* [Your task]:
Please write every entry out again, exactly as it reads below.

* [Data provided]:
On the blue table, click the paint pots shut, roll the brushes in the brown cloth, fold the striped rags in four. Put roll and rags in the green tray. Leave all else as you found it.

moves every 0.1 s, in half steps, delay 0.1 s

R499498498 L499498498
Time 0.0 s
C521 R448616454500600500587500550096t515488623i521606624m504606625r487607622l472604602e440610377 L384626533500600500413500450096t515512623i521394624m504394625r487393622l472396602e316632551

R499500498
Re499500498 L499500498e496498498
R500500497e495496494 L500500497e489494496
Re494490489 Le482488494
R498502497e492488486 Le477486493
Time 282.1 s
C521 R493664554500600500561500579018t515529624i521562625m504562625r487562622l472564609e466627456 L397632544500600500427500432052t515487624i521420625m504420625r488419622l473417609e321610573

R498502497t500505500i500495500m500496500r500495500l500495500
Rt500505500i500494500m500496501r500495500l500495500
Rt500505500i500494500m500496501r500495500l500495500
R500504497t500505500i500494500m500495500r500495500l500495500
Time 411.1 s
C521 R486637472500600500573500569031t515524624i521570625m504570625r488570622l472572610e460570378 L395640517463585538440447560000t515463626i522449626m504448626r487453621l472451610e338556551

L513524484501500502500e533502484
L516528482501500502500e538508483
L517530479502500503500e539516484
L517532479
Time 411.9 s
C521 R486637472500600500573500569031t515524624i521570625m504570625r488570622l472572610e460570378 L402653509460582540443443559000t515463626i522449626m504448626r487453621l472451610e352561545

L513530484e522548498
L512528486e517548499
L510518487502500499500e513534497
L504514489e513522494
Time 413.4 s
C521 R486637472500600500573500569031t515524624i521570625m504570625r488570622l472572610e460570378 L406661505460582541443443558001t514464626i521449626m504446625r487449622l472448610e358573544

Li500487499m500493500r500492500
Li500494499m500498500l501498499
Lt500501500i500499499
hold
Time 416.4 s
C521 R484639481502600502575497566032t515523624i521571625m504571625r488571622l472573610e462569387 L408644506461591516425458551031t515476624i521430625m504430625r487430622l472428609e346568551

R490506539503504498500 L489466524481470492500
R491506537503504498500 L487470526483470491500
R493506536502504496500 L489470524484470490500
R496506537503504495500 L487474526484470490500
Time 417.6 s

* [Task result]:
On the blue table, click the paint pots shut, roll the brushes in the brown cloth, fold the striped rags in four. Put roll and rags in the green tray. Leave all else as you found it.

moves every 0.1 s, in half steps, delay 0.1 s

R499498498 L499498498
Time 0.0 s
C521 R448616454500600500587500550096t515488623i521606624m504606625r487607622l472604602e440610377 L384626533500600500413500450096t515512623i521394624m504394625r487393622l472396602e316632551

R499500498
Re499500498 L499500498e496498498
R500500497e495496494 L500500497e489494496
Re494490489 Le482488494
R498502497e492488486 Le477486493
Time 282.1 s
C521 R493664554500600500561500579018t515529624i521562625m504562625r487562622l472564609e466627456 L397632544500600500427500432052t515487624i521420625m504420625r488419622l473417609e321610573

R498502497t500505500i500495500m500496500r500495500l500495500
Rt500505500i500494500m500496501r500495500l500495500
Rt500505500i500494500m500496501r500495500l500495500
R500504497t500505500i500494500m500495500r500495500l500495500
Time 411.1 s
C521 R486637472500600500573500569031t515524624i521570625m504570625r488570622l472572610e460570378 L395640517463585538440447560000t515463626i522449626m504448626r487453621l472451610e338556551

L513524484501500502500e533502484
L516528482501500502500e538508483
L517530479502500503500e539516484
L517532479
Time 411.9 s
C521 R486637472500600500573500569031t515524624i521570625m504570625r488570622l472572610e460570378 L402653509460582540443443559000t515463626i522449626m504448626r487453621l472451610e352561545

L513530484e522548498
L512528486e517548499
L510518487502500499500e513534497
L504514489e513522494
Time 413.4 s
C521 R486637472500600500573500569031t515524624i521570625m504570625r488570622l472572610e460570378 L406661505460582541443443558001t514464626i521449626m504446625r487449622l472448610e358573544

Li500487499m500493500r500492500
Li500494499m500498500l501498499
Lt500501500i500499499
hold
Time 416.4 s
C521 R484639481502600502575497566032t515523624i521571625m504571625r488571622l472573610e462569387 L408644506461591516425458551031t515476624i521430625m504430625r487430622l472428609e346568551

R490506539503504498500 L489466524481470492500
R491506537503504498500 L487470526483470491500
R493506536502504496500 L489470524484470490500
R496506537503504495500 L487474526484470490500
Time 417.6 s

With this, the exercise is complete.